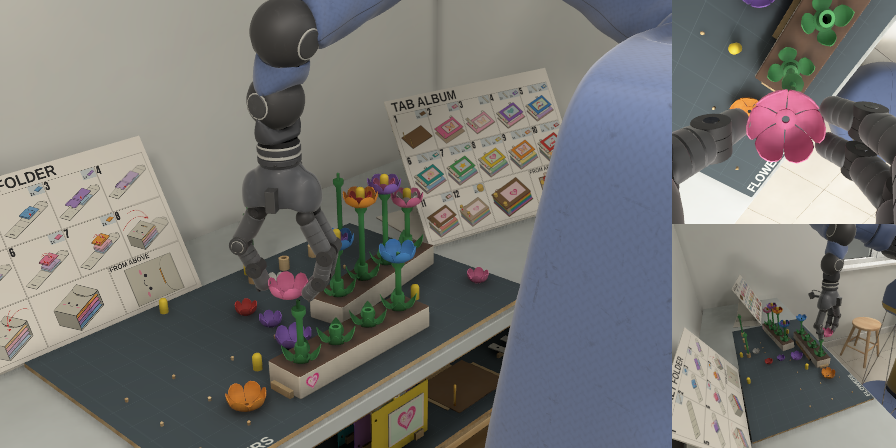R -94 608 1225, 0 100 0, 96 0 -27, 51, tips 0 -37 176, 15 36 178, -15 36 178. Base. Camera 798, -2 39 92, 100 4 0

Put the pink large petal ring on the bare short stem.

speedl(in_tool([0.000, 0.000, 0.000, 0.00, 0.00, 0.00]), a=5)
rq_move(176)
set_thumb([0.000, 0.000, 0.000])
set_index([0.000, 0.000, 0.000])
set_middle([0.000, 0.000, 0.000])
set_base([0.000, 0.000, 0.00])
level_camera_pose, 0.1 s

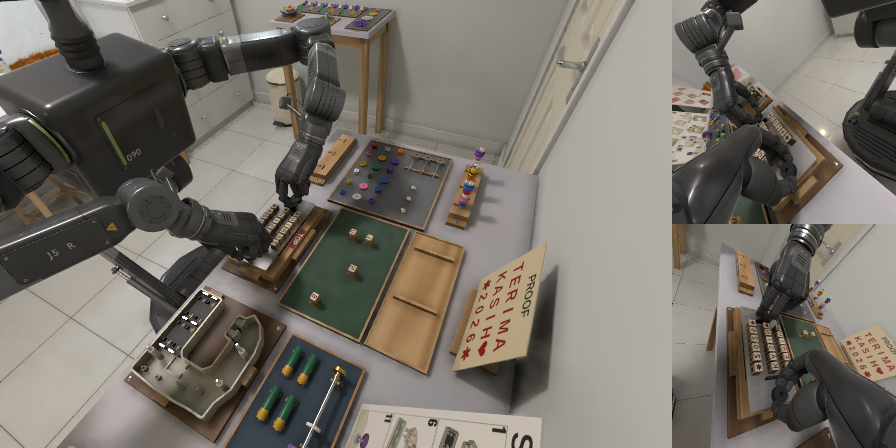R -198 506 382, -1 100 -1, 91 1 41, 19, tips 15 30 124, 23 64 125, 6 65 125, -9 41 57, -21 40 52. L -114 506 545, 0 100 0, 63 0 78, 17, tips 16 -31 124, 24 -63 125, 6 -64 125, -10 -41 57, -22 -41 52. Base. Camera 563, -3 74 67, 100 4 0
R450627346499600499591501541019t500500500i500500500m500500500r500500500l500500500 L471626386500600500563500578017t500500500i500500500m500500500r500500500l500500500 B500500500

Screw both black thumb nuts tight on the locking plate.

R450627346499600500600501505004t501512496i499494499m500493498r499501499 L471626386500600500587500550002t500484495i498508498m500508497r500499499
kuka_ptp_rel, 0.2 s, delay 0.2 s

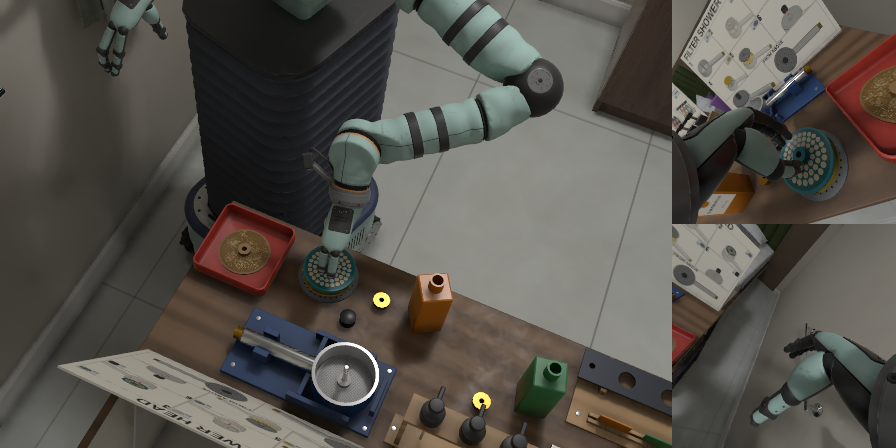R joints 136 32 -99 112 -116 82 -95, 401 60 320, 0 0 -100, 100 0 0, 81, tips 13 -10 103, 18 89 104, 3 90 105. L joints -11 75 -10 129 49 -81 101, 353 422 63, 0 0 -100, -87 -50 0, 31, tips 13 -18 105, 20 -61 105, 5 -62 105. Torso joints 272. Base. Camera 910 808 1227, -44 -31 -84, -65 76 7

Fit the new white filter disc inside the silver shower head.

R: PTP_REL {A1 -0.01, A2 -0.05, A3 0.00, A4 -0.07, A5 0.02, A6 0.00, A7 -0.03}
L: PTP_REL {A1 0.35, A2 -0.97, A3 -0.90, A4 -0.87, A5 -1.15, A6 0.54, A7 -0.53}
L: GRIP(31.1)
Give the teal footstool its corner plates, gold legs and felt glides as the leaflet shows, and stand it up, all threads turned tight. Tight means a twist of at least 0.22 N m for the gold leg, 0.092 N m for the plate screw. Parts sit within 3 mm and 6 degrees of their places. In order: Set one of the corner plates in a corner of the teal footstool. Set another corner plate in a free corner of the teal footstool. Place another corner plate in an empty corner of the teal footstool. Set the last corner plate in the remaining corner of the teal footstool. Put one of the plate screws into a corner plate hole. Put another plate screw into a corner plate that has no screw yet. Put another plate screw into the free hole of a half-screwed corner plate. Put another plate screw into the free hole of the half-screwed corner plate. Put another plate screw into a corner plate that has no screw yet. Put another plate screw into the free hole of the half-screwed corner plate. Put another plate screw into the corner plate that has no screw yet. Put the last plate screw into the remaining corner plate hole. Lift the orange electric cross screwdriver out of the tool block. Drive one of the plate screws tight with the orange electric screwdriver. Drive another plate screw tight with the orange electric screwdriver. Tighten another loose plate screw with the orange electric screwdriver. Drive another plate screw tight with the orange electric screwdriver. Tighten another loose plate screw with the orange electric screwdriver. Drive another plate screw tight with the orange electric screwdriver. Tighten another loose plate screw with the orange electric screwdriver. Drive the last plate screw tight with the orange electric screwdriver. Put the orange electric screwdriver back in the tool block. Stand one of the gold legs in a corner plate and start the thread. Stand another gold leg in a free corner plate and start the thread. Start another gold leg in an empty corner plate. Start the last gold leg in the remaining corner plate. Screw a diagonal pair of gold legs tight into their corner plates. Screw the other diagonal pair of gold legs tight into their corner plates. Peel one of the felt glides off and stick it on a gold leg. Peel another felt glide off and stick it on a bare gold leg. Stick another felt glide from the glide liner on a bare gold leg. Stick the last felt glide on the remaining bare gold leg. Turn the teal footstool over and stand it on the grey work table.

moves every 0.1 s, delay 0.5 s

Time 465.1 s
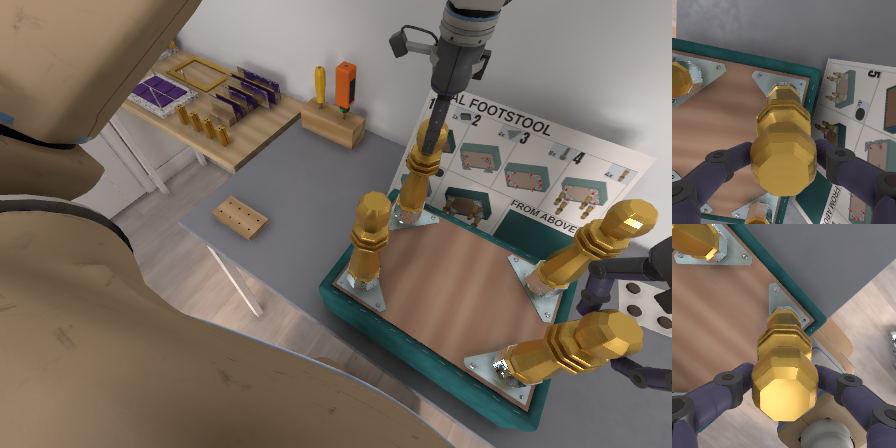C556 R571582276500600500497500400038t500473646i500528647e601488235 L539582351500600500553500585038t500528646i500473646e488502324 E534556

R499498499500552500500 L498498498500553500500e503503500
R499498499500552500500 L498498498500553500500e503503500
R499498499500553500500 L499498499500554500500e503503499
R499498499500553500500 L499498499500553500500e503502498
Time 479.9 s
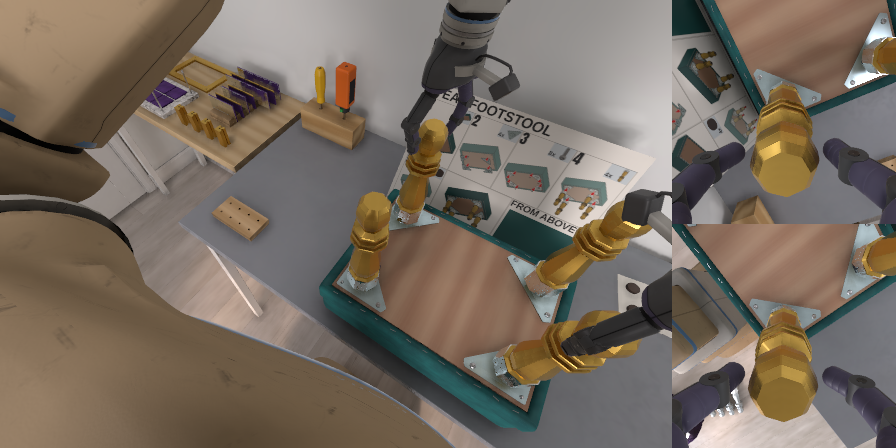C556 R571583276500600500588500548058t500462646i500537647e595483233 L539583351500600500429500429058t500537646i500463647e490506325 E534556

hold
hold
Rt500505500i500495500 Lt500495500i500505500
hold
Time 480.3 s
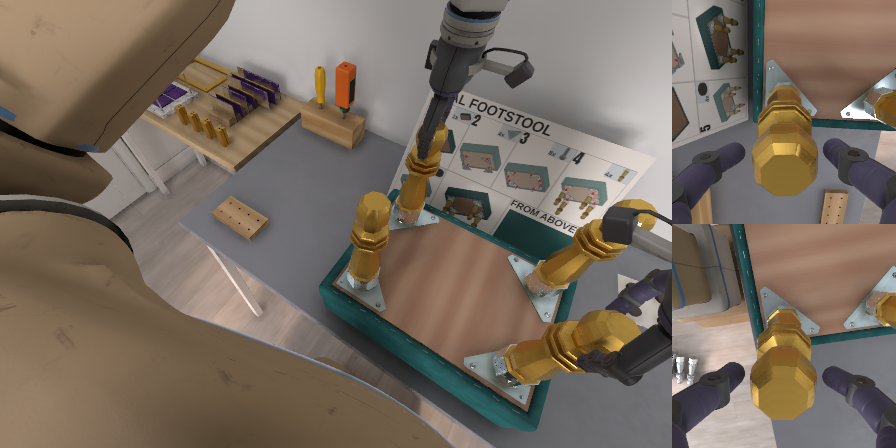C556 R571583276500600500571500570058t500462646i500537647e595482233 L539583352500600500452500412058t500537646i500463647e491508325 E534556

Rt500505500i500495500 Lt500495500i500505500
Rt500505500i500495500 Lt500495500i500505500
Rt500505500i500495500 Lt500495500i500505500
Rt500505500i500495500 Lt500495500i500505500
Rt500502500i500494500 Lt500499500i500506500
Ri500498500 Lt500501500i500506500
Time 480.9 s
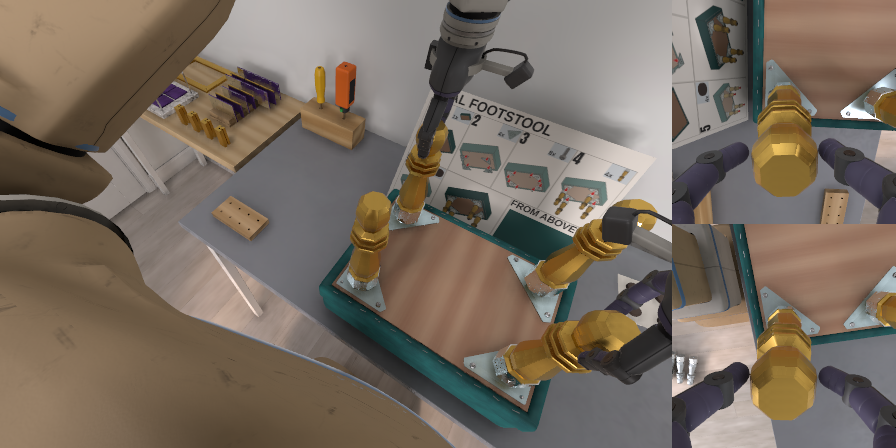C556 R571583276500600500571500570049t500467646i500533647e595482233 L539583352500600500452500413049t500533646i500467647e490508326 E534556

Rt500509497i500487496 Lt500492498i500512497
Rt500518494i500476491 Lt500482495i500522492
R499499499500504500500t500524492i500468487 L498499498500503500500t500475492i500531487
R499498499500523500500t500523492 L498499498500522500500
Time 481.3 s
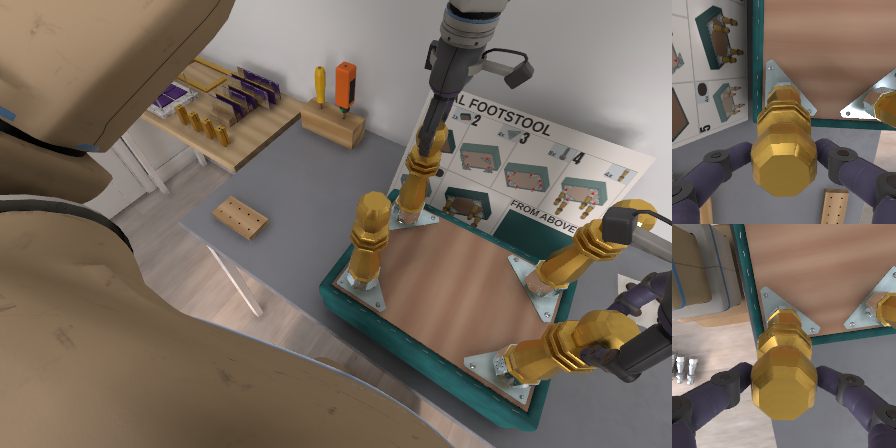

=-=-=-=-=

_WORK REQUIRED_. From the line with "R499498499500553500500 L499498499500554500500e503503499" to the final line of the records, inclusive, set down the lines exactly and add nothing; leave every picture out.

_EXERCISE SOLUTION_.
R499498499500553500500 L499498499500554500500e503503499
R499498499500553500500 L499498499500553500500e503502498
Time 479.9 s
C556 R571583276500600500588500548058t500462646i500537647e595483233 L539583351500600500429500429058t500537646i500463647e490506325 E534556

hold
hold
Rt500505500i500495500 Lt500495500i500505500
hold
Time 480.3 s
C556 R571583276500600500571500570058t500462646i500537647e595482233 L539583352500600500452500412058t500537646i500463647e491508325 E534556

Rt500505500i500495500 Lt500495500i500505500
Rt500505500i500495500 Lt500495500i500505500
Rt500505500i500495500 Lt500495500i500505500
Rt500505500i500495500 Lt500495500i500505500
Rt500502500i500494500 Lt500499500i500506500
Ri500498500 Lt500501500i500506500
Time 480.9 s
C556 R571583276500600500571500570049t500467646i500533647e595482233 L539583352500600500452500413049t500533646i500467647e490508326 E534556

Rt500509497i500487496 Lt500492498i500512497
Rt500518494i500476491 Lt500482495i500522492
R499499499500504500500t500524492i500468487 L498499498500503500500t500475492i500531487
R499498499500523500500t500523492 L498499498500522500500
Time 481.3 s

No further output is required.